For this problem your gonna have to learn to manipulate the form D=qd+R where D=dividend q=quotiend d=divisor and R= remainder
Substituting the info given about n using the above equation we have
n=5a+1 (where a is the quotient)
n=7b+3 (where b is the quotient).......(1)
Equating both sides we get
5a+1=7b+3
7b=5a-2
7b=5c+5-2 (where 5c=5a-5....This another manipulation of the above form that i spoke about)
7b=5c+3
Comparing this with the form D=kd+R we have 7b when divided by 5 gives a quotient of c and remainder of 3. When does a number divided by 5 leave a remainder of 3? As all multiples of 5 end in 5 or 10 the only numbers that will leave a remainder of 3 when divided by 5 are numbers ending in 3 or 8. So 7 b is some multiple of 7 ending in 3 or 8. Lets list them down
7b could be 28,63,98,133,203 etc
aka
7b could be 7(4),7(9),7(19),7(29) etc
So b could be 4,9,19,29 etc
We pick the smallest value from among them and put this in eqn1 we get
n=28+3
n=31
Now some number k needs to be added to n that will make it equal some multiple of 35. The smallest one is 4.

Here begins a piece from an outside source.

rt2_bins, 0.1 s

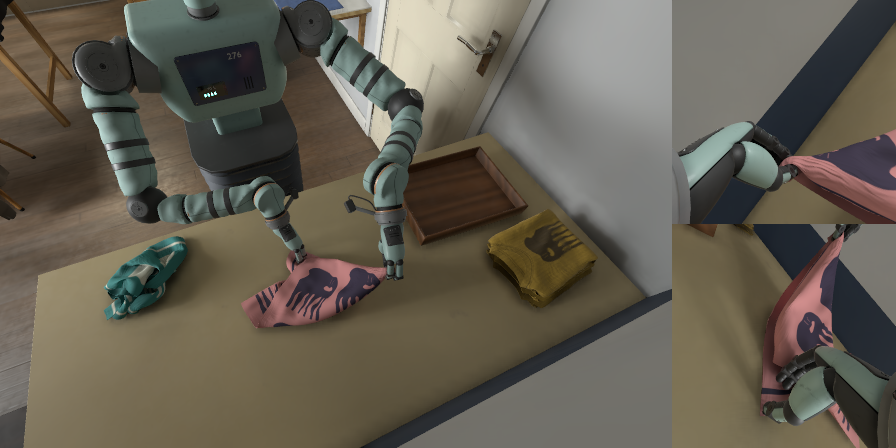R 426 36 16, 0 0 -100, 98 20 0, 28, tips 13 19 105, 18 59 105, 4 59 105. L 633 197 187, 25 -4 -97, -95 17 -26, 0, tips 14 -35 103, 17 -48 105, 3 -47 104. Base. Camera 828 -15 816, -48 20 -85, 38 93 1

The other way as Mitch has shown. List all the possible numbers which when divided by 5 leave a remainder of 1. eg 1,6,11,16,21,26,31,35 etc
List all the possible numbers which when divided by 7 leave a remainder of 3 3,10,17,24,31,33,40 etc
The smallest number common to both lists is 31 and when 4 is added to it, it becomes a multiple of 35.